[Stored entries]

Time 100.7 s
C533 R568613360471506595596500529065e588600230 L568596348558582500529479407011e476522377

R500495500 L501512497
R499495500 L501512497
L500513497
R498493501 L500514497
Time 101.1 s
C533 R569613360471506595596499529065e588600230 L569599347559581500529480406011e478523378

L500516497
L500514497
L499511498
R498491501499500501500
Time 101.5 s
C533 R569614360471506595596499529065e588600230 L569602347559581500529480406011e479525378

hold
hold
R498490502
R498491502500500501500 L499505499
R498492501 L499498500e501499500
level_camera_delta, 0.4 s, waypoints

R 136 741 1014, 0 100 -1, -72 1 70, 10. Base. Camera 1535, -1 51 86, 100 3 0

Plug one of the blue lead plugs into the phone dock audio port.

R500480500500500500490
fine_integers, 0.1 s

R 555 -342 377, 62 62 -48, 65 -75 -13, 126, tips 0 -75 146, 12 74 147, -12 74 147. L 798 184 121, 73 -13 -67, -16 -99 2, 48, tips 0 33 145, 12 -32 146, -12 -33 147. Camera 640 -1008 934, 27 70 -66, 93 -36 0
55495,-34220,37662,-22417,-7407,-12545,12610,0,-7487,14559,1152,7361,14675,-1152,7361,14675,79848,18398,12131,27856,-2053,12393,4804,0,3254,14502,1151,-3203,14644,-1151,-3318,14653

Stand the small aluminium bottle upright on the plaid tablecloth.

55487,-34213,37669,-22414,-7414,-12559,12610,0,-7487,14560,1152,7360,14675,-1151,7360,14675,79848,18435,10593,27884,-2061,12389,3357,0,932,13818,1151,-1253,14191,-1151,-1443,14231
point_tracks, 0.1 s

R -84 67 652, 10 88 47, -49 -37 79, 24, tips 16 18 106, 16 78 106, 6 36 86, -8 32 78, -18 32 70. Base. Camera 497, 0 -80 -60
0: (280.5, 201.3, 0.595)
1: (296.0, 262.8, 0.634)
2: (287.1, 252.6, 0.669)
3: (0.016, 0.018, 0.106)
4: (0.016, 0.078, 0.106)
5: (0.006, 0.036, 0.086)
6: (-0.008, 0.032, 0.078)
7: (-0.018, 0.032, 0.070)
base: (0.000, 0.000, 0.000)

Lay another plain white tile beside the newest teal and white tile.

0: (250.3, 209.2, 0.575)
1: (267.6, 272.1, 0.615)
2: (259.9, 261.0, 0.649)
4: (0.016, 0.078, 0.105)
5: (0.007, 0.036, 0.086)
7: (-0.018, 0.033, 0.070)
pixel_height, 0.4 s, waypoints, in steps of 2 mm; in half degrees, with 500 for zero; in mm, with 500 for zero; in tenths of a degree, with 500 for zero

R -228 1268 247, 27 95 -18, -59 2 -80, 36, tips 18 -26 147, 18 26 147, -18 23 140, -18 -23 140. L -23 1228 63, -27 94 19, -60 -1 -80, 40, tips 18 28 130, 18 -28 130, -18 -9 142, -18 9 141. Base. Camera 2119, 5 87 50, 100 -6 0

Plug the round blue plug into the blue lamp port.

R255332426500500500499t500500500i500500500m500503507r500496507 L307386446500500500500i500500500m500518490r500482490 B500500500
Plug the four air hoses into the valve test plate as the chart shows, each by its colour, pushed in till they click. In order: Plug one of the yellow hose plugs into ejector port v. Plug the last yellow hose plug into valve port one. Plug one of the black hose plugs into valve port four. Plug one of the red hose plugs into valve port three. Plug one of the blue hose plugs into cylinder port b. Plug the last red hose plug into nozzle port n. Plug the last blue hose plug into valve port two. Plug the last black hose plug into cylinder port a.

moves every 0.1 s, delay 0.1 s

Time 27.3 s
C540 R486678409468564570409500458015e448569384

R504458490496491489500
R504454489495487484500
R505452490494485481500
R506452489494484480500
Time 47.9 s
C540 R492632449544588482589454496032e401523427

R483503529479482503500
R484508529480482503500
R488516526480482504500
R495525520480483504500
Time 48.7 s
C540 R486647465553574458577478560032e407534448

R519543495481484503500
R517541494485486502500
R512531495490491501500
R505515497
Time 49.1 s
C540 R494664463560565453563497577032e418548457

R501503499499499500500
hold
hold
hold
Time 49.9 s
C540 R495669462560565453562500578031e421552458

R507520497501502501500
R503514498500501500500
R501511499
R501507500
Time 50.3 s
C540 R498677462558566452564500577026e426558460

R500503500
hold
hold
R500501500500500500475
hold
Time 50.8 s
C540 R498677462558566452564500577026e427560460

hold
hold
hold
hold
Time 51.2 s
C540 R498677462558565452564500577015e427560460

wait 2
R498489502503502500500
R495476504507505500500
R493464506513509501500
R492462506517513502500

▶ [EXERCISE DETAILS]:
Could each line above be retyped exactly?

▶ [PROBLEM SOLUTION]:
Time 100.7 s
C533 R568613360471506595596500529065e588600230 L568596348558582500529479407011e476522377

R500495500 L501512497
R499495500 L501512497
L500513497
R498493501 L500514497
Time 101.1 s
C533 R569613360471506595596499529065e588600230 L569599347559581500529480406011e478523378

L500516497
L500514497
L499511498
R498491501499500501500
Time 101.5 s
C533 R569614360471506595596499529065e588600230 L569602347559581500529480406011e479525378

hold
hold
R498490502
R498491502500500501500 L499505499
R498492501 L499498500e501499500
level_camera_delta, 0.4 s, waypoints

R 136 741 1014, 0 100 -1, -72 1 70, 10. Base. Camera 1535, -1 51 86, 100 3 0

Plug one of the blue lead plugs into the phone dock audio port.

R500480500500500500490
fine_integers, 0.1 s

R 555 -342 377, 62 62 -48, 65 -75 -13, 126, tips 0 -75 146, 12 74 147, -12 74 147. L 798 184 121, 73 -13 -67, -16 -99 2, 48, tips 0 33 145, 12 -32 146, -12 -33 147. Camera 640 -1008 934, 27 70 -66, 93 -36 0
55495,-34220,37662,-22417,-7407,-12545,12610,0,-7487,14559,1152,7361,14675,-1152,7361,14675,79848,18398,12131,27856,-2053,12393,4804,0,3254,14502,1151,-3203,14644,-1151,-3318,14653

Stand the small aluminium bottle upright on the plaid tablecloth.

55487,-34213,37669,-22414,-7414,-12559,12610,0,-7487,14560,1152,7360,14675,-1151,7360,14675,79848,18435,10593,27884,-2061,12389,3357,0,932,13818,1151,-1253,14191,-1151,-1443,14231
point_tracks, 0.1 s

R -84 67 652, 10 88 47, -49 -37 79, 24, tips 16 18 106, 16 78 106, 6 36 86, -8 32 78, -18 32 70. Base. Camera 497, 0 -80 -60
0: (280.5, 201.3, 0.595)
1: (296.0, 262.8, 0.634)
2: (287.1, 252.6, 0.669)
3: (0.016, 0.018, 0.106)
4: (0.016, 0.078, 0.106)
5: (0.006, 0.036, 0.086)
6: (-0.008, 0.032, 0.078)
7: (-0.018, 0.032, 0.070)
base: (0.000, 0.000, 0.000)

Lay another plain white tile beside the newest teal and white tile.

0: (250.3, 209.2, 0.575)
1: (267.6, 272.1, 0.615)
2: (259.9, 261.0, 0.649)
4: (0.016, 0.078, 0.105)
5: (0.007, 0.036, 0.086)
7: (-0.018, 0.033, 0.070)
pixel_height, 0.4 s, waypoints, in steps of 2 mm; in half degrees, with 500 for zero; in mm, with 500 for zero; in tenths of a degree, with 500 for zero

R -228 1268 247, 27 95 -18, -59 2 -80, 36, tips 18 -26 147, 18 26 147, -18 23 140, -18 -23 140. L -23 1228 63, -27 94 19, -60 -1 -80, 40, tips 18 28 130, 18 -28 130, -18 -9 142, -18 9 141. Base. Camera 2119, 5 87 50, 100 -6 0

Plug the round blue plug into the blue lamp port.

R255332426500500500499t500500500i500500500m500503507r500496507 L307386446500500500500i500500500m500518490r500482490 B500500500
Plug the four air hoses into the valve test plate as the chart shows, each by its colour, pushed in till they click. In order: Plug one of the yellow hose plugs into ejector port v. Plug the last yellow hose plug into valve port one. Plug one of the black hose plugs into valve port four. Plug one of the red hose plugs into valve port three. Plug one of the blue hose plugs into cylinder port b. Plug the last red hose plug into nozzle port n. Plug the last blue hose plug into valve port two. Plug the last black hose plug into cylinder port a.

moves every 0.1 s, delay 0.1 s

Time 27.3 s
C540 R486678409468564570409500458015e448569384

R504458490496491489500
R504454489495487484500
R505452490494485481500
R506452489494484480500
Time 47.9 s
C540 R492632449544588482589454496032e401523427

R483503529479482503500
R484508529480482503500
R488516526480482504500
R495525520480483504500
Time 48.7 s
C540 R486647465553574458577478560032e407534448

R519543495481484503500
R517541494485486502500
R512531495490491501500
R505515497
Time 49.1 s
C540 R494664463560565453563497577032e418548457

R501503499499499500500
hold
hold
hold
Time 49.9 s
C540 R495669462560565453562500578031e421552458

R507520497501502501500
R503514498500501500500
R501511499
R501507500
Time 50.3 s
C540 R498677462558566452564500577026e426558460

R500503500
hold
hold
R500501500500500500475
hold
Time 50.8 s
C540 R498677462558566452564500577026e427560460

hold
hold
hold
hold
Time 51.2 s
C540 R498677462558565452564500577015e427560460

wait 2
R498489502503502500500
R495476504507505500500
R493464506513509501500
R492462506517513502500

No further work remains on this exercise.